Meinung : Arabische Liga: Neue Ernsthaftigkeit

Andrea Nüsse

Das Hauptziel wurde nicht erreicht: die Versöhnung zwischen Irak und Kuwait. Damit sollte der Gipfel der Arabischen Liga in die Geschichtsbücher eingehen, hatte sich Gastgeber König Abdallah gewünscht. Saddam Hussein hat ihm das gründlich vermasselt. Trotz aller Bemühungen lehnte er jede Resolution ab, in der seine Forderung fehlte, die arabischen Staaten sollten das UN-Embargo gegen Irak einseitig brechen. Er musste wissen, dass er dafür keine Zustimmung finden würde. Saddam Hussein hat womöglich Gefallen an der Rolle des Außenseiters und Buhmanns gefunden. Und offenbar kann er - anders als Iraks Bevölkerung - ganz gut mit dem Embargo leben.
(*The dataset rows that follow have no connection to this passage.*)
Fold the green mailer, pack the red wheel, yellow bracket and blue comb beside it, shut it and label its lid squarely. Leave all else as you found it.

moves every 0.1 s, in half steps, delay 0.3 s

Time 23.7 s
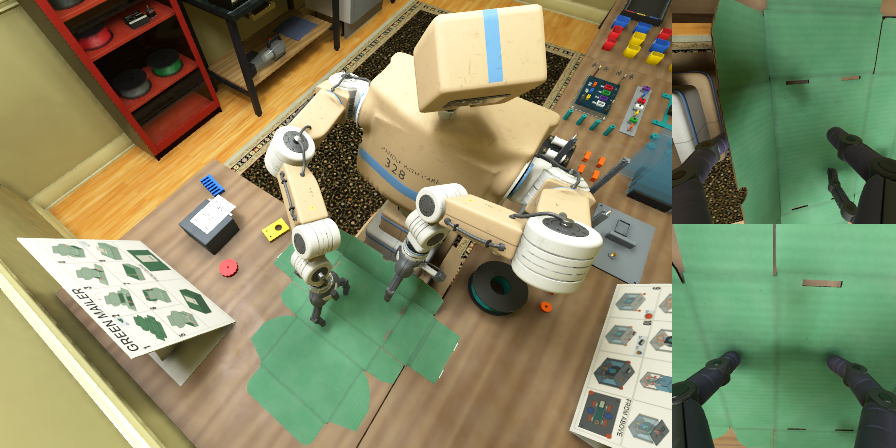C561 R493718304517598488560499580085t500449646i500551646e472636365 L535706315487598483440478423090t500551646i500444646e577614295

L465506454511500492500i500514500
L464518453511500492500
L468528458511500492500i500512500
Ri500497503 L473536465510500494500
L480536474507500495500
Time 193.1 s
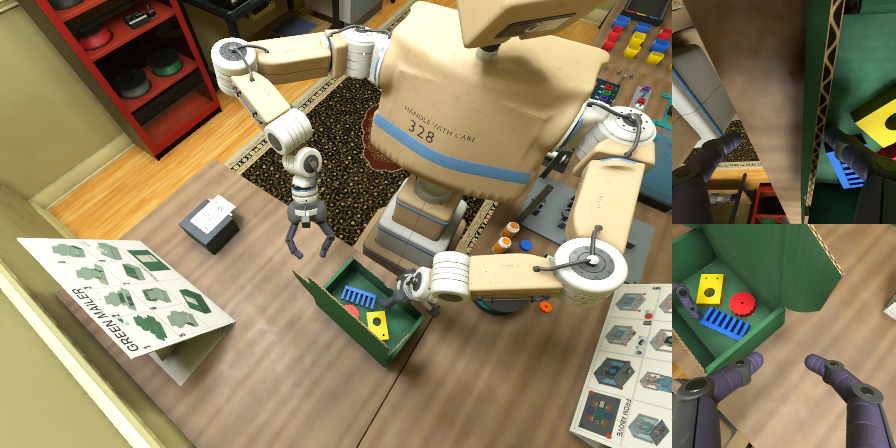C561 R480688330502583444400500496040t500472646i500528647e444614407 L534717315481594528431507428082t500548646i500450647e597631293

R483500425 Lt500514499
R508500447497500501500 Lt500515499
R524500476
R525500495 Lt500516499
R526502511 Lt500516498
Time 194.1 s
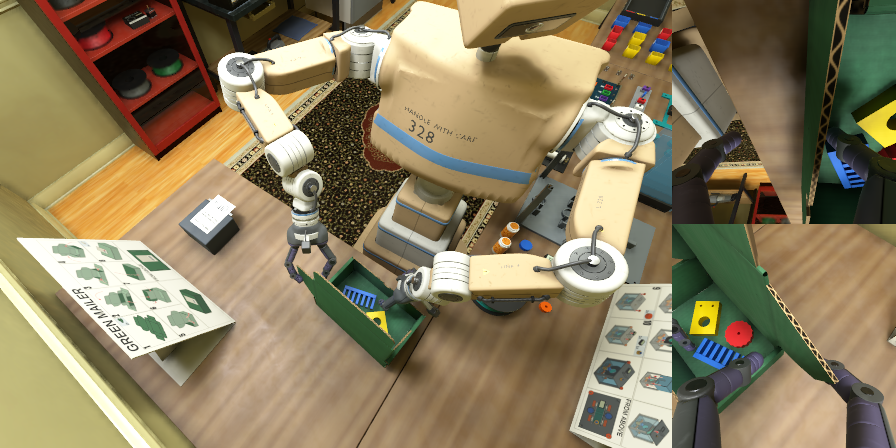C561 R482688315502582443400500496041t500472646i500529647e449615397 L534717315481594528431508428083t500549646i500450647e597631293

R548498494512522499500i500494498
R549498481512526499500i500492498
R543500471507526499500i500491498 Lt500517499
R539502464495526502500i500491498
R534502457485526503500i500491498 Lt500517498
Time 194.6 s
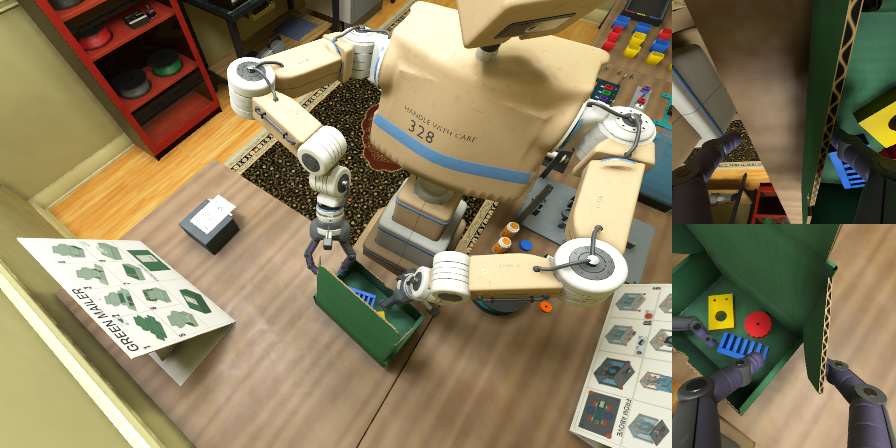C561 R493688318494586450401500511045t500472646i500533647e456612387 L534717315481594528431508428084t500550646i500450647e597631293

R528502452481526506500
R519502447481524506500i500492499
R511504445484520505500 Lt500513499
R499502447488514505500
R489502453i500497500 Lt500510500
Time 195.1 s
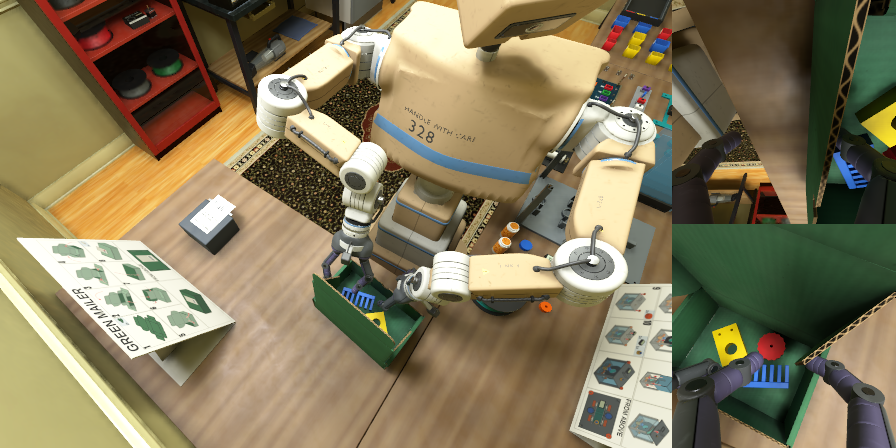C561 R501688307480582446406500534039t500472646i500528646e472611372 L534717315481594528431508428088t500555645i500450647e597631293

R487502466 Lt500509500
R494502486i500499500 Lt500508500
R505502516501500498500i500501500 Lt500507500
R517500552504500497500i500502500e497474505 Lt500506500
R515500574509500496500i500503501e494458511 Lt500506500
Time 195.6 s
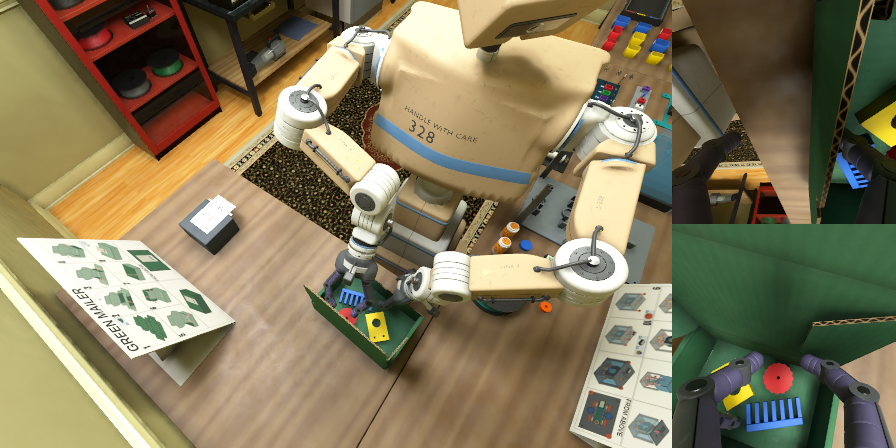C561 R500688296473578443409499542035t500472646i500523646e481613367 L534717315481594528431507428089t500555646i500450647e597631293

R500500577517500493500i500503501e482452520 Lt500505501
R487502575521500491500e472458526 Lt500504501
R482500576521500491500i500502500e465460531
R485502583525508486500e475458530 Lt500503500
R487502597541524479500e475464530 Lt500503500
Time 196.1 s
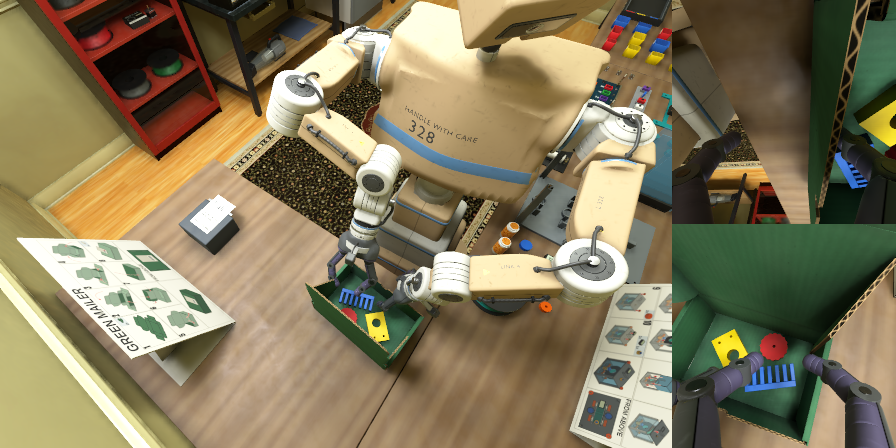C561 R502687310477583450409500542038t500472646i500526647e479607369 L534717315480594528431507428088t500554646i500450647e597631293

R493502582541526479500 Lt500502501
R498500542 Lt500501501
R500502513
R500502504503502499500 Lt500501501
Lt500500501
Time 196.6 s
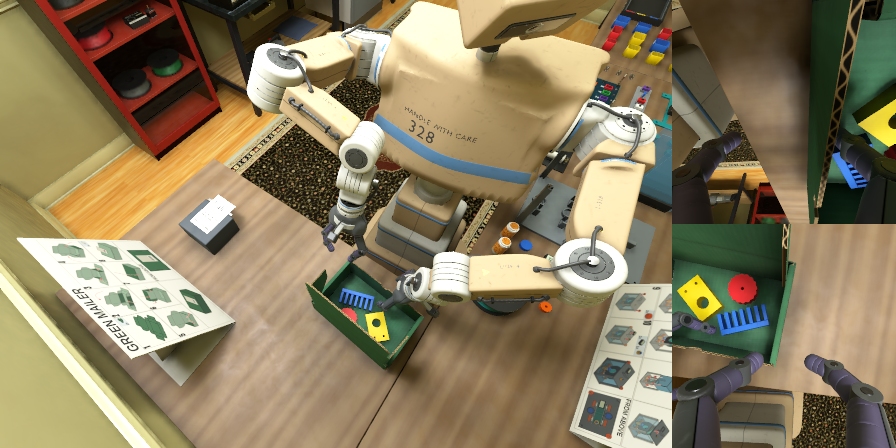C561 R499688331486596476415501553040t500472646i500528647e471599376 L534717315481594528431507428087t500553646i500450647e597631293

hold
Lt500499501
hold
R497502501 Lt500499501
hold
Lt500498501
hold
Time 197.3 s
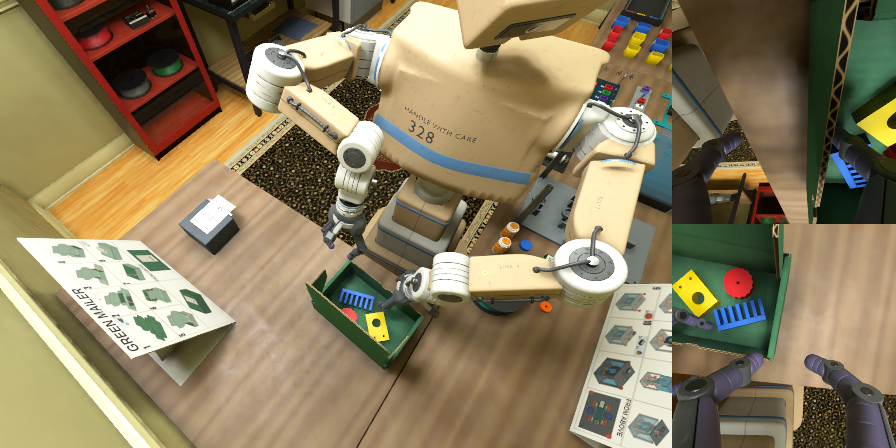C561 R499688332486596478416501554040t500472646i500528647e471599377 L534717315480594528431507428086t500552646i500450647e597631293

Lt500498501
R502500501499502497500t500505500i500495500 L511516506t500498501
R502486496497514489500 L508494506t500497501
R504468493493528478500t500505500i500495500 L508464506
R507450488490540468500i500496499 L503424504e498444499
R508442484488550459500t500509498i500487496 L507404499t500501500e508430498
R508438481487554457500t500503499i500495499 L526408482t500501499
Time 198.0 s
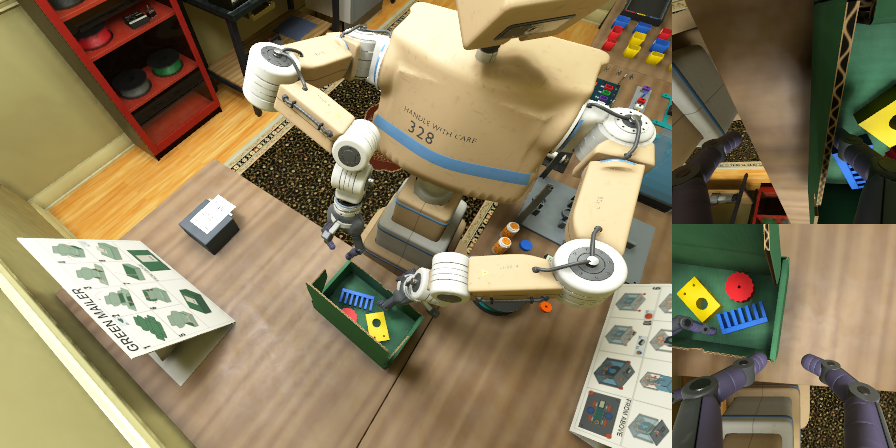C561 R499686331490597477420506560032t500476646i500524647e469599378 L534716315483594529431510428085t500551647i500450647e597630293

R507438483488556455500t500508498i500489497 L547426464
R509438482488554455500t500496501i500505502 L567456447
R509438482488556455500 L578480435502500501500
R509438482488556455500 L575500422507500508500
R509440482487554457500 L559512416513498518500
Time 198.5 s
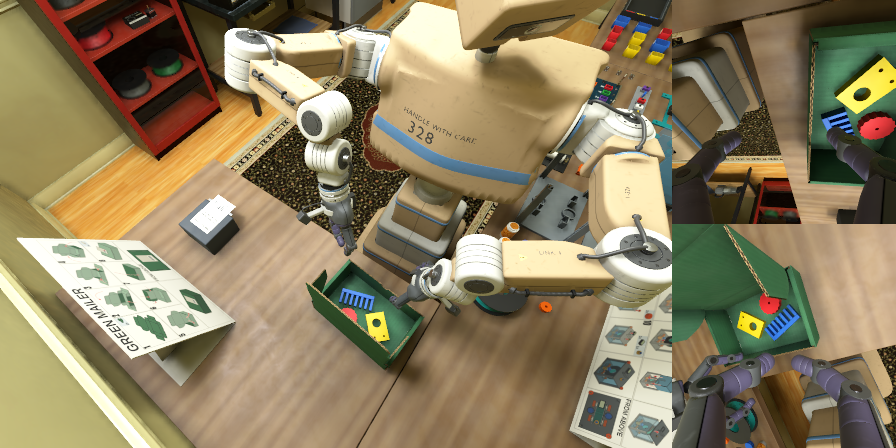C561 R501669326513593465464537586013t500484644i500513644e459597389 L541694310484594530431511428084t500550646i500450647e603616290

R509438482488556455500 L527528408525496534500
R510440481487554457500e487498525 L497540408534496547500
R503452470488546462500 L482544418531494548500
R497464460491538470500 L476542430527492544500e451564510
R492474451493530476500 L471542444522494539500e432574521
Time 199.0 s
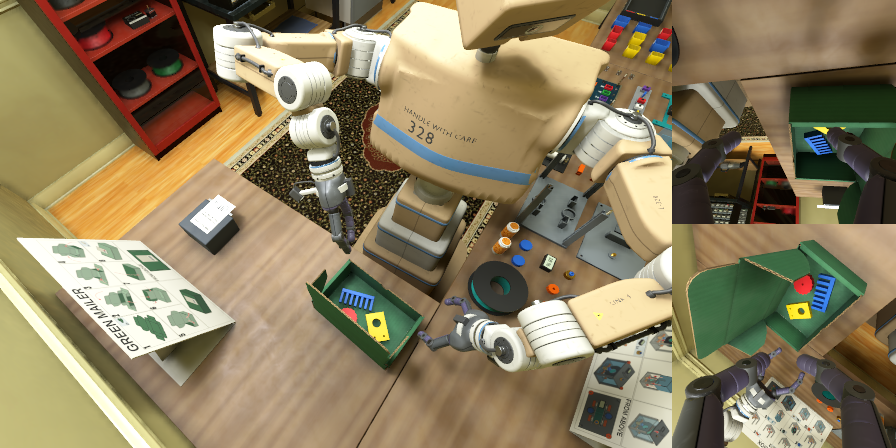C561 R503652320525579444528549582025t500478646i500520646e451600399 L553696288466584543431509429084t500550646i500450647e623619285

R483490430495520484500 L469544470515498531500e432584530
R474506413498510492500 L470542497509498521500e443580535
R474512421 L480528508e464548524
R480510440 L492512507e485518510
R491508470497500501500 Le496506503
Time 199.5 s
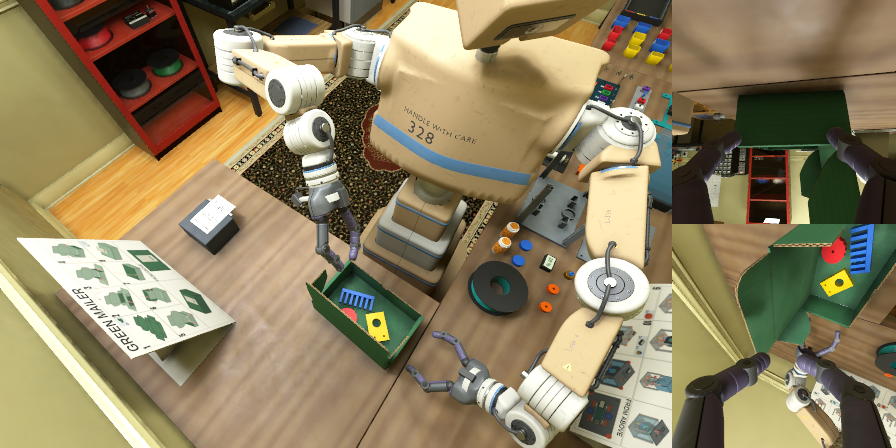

Hat sich also seit Jahrzehnten nichts verändert in der arabischen Welt, bleibt sie unfähig zu konzertierter Aktion? Saddam Husseins sture Haltung verstellt den Blick darauf, dass diesmal in beispielloser Weise daran gearbeitet wurde, das Hauptproblem zu lösen: die Spaltung der arabischen Welt zu überwinden. Es gab mühevolle Kleinarbeit, zahllose Gespräche, an denen auch die Staatsoberhäupter teilnahmen, Kompromisse und das Feilen an Formulierungen. Bei früheren Treffen hatten sich Irakis und Kuwaitis noch mit Torten beworfen, diesmal wurde ruhig und detailliert über die Positionen debattiert. Eine neue Ernsthaftigkeit, die freilich zunächst keine spektakulären Auswirkungen hat. Auch die Schlichtung eines Grenzstreits zwischen Bahrain und Qatar ist ein Zeichen neuer Reife in diesem Teil der Welt. Die beiden Golfstaaten akzeptierten kürzlich einen Schiedsspruch des Internationalen Gerichtshofes in Den Haag zu ihrem Jahrzehnte alten Konflikt um kleinere Inseln.

Und Palästina? Die arabischen Staaten können eine UN-Schutztruppe für die Palästinenser zwar fordern, aber nicht gegen das Veto der USA im Sicherheitsrat durchsetzen. Das ist noch kein Beleg für Schwäche. Stärke könnten sie beweisen - und Glaubwürdigkeit -, wenn sie den Palästinensern endlich finanziell helfen und dies nicht weiter den Europäern überlassen. Von der einen Milliarde Dollar, die beim Gipfel in Kairo versprochen wurde, ist kaum etwas in Palästina eingetroffen. Das Verfahren soll nun beschleunigt werden. Ein Test, ob die verkündete Solidarität mehr ist als ein Lippenbekenntnis. Misslingt er, wird der Westen die arabische Staatengemeinschaft weiterhin als politisches Leichtgewicht betrachten.